Algunos hechos sobre los datos

Según el artículo de “Bad Data Costs the U.S. $3 Trillion Per Year” de Thomas C. Redman del 22 de septiembre del 2016 publicado en Harvard Business Review, cita datos de algunos fabricantes como el siguiente (traducido):

“$ 3,1 trillones, la estimación de IBM del costo anual de datos de mala calidad, solo en los Estados Unidos en 2016.”

En Forbes según el artículo “The Importance Of Data Quality - Good, Bad Or Ugly” del 5 de junio del 2017, habla de que “el 84% de los CEOs están preocupados por la calidad de los datos sobre los que basan sus decisiones, según el informe "2016 CEO Global Outlook” de KPMG.

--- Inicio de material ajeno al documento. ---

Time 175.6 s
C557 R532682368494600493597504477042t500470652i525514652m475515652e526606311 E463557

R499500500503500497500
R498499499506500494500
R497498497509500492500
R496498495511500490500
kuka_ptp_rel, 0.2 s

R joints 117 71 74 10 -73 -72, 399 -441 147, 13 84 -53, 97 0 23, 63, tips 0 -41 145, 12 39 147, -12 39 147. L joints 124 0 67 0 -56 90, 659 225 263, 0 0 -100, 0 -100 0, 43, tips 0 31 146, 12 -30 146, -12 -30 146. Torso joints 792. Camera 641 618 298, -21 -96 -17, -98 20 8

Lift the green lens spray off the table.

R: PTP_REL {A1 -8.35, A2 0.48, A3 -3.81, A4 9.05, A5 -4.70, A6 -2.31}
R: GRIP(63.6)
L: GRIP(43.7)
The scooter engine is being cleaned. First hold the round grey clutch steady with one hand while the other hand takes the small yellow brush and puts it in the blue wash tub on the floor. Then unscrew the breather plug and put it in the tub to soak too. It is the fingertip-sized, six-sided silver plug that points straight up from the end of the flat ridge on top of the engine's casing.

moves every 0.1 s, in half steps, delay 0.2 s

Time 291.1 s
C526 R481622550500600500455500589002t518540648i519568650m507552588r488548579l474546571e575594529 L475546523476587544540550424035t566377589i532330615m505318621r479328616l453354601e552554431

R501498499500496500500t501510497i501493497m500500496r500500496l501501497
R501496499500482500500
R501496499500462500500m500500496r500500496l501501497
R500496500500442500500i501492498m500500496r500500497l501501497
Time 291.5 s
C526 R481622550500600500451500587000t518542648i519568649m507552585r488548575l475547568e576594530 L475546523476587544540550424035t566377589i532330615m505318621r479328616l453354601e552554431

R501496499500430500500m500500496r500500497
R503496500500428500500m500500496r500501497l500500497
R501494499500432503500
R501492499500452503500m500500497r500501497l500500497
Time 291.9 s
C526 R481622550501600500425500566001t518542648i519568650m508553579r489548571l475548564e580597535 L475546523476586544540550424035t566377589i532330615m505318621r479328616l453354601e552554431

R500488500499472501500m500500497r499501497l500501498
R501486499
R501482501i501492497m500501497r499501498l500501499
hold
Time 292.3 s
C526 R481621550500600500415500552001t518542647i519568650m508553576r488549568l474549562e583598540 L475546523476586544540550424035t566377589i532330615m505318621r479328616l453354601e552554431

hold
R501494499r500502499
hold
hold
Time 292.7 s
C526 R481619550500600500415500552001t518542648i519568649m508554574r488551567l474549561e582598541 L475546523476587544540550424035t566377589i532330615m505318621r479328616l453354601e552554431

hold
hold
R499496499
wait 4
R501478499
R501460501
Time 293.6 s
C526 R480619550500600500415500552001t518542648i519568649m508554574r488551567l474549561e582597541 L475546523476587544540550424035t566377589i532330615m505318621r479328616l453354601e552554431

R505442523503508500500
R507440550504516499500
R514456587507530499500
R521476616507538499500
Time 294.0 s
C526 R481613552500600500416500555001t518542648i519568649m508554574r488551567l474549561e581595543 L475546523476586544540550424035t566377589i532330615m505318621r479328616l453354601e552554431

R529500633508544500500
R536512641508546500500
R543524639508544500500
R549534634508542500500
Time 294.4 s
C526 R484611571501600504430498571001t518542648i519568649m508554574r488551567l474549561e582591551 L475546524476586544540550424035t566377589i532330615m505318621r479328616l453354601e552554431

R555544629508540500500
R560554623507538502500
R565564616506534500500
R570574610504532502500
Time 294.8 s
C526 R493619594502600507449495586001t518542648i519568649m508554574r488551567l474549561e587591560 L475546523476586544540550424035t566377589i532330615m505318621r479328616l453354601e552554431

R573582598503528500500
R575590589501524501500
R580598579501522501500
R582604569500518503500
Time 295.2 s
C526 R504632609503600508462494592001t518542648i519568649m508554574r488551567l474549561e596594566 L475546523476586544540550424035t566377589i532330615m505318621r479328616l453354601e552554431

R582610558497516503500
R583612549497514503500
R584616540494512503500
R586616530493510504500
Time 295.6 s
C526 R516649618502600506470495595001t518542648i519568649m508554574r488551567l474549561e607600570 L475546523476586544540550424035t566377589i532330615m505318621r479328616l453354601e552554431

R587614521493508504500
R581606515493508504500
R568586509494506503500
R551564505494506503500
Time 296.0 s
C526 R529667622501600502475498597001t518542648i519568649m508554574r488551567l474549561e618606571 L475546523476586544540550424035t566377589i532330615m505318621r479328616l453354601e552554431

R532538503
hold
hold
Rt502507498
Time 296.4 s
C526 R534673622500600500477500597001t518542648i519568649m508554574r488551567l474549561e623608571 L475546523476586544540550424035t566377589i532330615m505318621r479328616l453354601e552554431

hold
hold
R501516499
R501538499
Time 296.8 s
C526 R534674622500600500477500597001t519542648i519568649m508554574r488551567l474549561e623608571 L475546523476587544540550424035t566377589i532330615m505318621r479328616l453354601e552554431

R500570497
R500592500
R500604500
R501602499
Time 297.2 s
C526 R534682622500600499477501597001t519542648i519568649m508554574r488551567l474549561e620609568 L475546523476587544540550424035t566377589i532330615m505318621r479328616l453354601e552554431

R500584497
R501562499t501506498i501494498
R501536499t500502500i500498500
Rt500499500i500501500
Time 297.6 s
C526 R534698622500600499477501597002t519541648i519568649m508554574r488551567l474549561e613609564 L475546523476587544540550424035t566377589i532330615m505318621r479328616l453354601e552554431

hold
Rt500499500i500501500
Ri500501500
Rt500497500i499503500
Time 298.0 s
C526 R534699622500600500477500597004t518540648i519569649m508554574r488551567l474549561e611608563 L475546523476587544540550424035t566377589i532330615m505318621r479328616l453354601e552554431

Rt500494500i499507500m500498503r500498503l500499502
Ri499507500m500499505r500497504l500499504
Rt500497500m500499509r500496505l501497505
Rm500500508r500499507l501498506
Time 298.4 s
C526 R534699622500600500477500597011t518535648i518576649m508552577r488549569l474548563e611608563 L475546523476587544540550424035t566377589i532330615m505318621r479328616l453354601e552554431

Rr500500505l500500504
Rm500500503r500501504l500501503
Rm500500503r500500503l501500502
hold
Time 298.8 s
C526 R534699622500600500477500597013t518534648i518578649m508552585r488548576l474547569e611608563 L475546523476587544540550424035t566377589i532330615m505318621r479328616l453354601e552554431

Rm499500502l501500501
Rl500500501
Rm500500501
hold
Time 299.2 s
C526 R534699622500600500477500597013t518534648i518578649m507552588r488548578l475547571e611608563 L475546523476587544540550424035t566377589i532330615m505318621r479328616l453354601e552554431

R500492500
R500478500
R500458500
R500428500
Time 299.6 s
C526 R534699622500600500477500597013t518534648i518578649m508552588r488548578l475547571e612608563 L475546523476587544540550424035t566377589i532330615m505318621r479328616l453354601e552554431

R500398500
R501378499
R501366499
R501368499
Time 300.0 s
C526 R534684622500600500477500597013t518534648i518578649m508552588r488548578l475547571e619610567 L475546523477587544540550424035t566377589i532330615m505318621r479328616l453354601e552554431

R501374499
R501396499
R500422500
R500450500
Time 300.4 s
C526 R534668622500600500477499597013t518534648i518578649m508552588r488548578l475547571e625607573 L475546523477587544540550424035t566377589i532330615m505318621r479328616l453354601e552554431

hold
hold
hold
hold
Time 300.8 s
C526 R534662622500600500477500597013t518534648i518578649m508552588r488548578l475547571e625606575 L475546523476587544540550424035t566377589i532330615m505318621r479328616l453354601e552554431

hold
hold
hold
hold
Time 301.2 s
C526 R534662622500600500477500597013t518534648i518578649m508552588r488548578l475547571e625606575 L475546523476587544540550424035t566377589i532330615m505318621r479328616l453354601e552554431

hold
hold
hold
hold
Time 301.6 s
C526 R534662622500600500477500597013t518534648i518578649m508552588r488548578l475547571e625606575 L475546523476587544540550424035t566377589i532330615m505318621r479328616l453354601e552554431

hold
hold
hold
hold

Cuando hay una falta de confianza en la calidad de los datos, también la confianza en los resultados es rápidamente perdida, lo que causa obstáculos posteriores para obtener una mayor inversión iniciativas de gestión de información.


Las fábricas secretas de datos

Como un juicio personal, me atrevería a decir que todas las empresas tienen en una o más áreas de negocio su propia fábrica secreta de datos, por más pequeña que esta sea siempre habrá una. A lo que me refiero como “fábrica secreta de datos” (por darle un nombre) es lo que se muestra el gráfico a continuación, es decir el conjunto de procesos adicionales, no formales, de validación, corrección y homologación de datos en un área de negocio, a fin de obtener un conjunto de datos final que cumpla sus necesidades para generar análisis, conocimiento y valor.

Ilustración 1: Funcionamiento general de una “Fábrica Secreta de Datos”

Pero el punto principal de su existencia es que en ellas “pagan condena” varios trabajadores del conocimiento que deben invertir tiempo extra (comúnmente llamado “tiempo basura”) en trabajo operacional que genera costos innecesarios. Tales fábricas de datos son costosas y forman parte de la cifra de $ 3.1 billones por año que menciona IBM anteriormente.

Lastimosamente, esta realidad es subestimada o ignorada por los gerentes por diversas razones, sea porque en ocasiones los mandos medios no los transparentan por falta de consciencia del gasto que representan, porque han llegado a considerarlo parte del trabajo de su equipo, por evitar confrontaciones con otras áreas, porque lo consideran parte de una eficacia departamental o simplemente por falta de comunicación inter y extra departamental.

Sea cual fuere la razón, el siguiente punto es que la gerencia se interese más en los costos organizacionales y empiece a ver a los datos como la base de la toma de decisiones a todo nivel.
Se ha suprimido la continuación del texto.